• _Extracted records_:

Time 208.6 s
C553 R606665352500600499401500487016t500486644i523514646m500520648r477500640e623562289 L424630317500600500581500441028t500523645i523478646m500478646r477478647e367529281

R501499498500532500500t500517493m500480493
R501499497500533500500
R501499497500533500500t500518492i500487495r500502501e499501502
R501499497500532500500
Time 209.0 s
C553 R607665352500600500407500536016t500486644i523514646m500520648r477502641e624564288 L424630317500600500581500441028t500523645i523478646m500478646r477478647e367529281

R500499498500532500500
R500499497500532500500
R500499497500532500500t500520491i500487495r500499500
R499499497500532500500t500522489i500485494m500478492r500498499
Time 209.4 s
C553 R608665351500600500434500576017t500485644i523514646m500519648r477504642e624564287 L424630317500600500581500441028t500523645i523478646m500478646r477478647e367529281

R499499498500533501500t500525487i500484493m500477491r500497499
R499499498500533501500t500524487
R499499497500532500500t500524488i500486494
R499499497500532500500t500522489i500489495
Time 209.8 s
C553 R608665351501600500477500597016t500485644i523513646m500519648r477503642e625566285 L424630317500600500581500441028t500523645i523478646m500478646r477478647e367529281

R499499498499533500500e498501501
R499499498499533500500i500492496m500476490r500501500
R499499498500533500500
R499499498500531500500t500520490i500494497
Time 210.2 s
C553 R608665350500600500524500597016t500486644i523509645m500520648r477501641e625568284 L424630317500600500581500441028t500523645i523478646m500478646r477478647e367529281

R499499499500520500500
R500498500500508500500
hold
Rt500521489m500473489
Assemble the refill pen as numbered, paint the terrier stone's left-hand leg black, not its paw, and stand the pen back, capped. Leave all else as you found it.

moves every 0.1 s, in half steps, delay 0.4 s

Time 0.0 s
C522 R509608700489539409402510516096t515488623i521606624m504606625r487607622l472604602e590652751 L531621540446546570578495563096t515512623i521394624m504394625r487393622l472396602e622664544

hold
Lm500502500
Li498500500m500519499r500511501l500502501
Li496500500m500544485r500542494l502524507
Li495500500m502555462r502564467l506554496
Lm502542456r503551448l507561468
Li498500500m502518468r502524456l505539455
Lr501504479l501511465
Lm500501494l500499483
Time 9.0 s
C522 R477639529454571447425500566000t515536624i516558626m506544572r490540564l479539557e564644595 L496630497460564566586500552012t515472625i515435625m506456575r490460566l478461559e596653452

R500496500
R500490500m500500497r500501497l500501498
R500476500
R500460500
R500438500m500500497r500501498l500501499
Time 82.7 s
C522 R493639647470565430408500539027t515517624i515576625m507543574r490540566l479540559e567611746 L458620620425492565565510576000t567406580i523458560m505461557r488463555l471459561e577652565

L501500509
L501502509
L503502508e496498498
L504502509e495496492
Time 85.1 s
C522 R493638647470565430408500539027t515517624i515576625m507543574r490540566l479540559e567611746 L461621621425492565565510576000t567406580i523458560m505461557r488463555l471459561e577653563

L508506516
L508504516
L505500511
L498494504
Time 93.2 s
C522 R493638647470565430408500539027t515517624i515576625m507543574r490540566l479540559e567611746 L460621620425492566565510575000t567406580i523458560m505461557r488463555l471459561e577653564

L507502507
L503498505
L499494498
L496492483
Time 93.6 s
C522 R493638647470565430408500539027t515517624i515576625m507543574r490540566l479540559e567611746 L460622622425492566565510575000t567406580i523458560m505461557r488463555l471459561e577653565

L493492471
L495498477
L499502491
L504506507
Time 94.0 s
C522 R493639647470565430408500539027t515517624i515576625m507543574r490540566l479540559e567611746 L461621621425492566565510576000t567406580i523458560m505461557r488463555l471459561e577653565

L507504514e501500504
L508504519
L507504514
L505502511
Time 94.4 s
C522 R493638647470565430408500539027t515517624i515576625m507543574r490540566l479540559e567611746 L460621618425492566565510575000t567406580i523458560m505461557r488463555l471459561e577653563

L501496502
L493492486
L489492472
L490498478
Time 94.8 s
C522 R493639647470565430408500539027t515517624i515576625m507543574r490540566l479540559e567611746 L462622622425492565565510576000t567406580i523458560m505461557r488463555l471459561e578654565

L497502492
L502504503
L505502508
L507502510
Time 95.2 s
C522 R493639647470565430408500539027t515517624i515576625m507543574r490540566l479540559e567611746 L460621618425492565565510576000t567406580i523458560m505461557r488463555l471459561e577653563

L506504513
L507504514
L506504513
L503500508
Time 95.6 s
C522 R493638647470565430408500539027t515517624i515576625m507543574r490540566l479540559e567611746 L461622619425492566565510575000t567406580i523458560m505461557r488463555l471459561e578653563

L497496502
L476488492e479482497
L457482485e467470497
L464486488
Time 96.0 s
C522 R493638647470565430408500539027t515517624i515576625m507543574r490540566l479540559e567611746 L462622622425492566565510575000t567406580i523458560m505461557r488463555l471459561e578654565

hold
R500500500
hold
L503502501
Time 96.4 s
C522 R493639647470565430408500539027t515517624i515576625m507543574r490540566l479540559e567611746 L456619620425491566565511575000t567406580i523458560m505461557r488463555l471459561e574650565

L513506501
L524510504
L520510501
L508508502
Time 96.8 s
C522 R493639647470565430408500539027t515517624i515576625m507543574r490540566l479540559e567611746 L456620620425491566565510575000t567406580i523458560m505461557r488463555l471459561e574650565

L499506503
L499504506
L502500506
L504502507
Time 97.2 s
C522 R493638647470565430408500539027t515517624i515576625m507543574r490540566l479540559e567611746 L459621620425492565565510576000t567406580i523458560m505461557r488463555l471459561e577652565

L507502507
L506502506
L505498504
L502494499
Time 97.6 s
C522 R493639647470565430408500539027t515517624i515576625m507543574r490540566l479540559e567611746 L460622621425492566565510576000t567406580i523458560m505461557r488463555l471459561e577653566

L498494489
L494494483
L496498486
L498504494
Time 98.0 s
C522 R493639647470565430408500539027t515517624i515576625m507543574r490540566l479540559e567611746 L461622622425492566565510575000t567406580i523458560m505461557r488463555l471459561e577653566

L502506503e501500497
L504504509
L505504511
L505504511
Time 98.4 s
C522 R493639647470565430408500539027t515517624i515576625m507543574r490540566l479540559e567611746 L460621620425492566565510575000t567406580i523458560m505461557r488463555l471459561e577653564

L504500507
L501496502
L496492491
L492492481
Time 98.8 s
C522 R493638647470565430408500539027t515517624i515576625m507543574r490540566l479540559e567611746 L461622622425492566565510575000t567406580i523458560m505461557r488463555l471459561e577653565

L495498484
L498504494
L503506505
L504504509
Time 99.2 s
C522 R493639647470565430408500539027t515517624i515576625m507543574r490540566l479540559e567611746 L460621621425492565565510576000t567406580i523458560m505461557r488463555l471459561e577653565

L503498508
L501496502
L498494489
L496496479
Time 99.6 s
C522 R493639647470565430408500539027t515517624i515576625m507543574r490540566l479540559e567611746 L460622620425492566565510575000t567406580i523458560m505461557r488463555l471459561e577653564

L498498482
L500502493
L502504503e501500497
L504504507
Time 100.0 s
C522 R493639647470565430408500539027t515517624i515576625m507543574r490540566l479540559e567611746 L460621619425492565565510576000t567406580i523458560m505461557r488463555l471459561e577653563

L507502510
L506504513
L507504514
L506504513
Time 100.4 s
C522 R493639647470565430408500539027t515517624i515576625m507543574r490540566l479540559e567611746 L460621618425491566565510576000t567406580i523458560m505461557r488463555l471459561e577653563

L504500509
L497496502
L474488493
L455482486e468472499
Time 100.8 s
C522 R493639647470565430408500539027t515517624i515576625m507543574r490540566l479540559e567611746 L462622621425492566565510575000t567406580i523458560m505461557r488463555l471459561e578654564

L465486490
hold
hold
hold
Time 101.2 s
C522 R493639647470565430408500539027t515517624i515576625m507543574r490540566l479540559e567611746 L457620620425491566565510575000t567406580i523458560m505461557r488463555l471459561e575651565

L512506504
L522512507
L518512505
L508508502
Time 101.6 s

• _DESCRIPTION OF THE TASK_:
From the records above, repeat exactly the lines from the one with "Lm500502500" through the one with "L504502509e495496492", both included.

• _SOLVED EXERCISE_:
Lm500502500
Li498500500m500519499r500511501l500502501
Li496500500m500544485r500542494l502524507
Li495500500m502555462r502564467l506554496
Lm502542456r503551448l507561468
Li498500500m502518468r502524456l505539455
Lr501504479l501511465
Lm500501494l500499483
Time 9.0 s
C522 R477639529454571447425500566000t515536624i516558626m506544572r490540564l479539557e564644595 L496630497460564566586500552012t515472625i515435625m506456575r490460566l478461559e596653452

R500496500
R500490500m500500497r500501497l500501498
R500476500
R500460500
R500438500m500500497r500501498l500501499
Time 82.7 s
C522 R493639647470565430408500539027t515517624i515576625m507543574r490540566l479540559e567611746 L458620620425492565565510576000t567406580i523458560m505461557r488463555l471459561e577652565

L501500509
L501502509
L503502508e496498498
L504502509e495496492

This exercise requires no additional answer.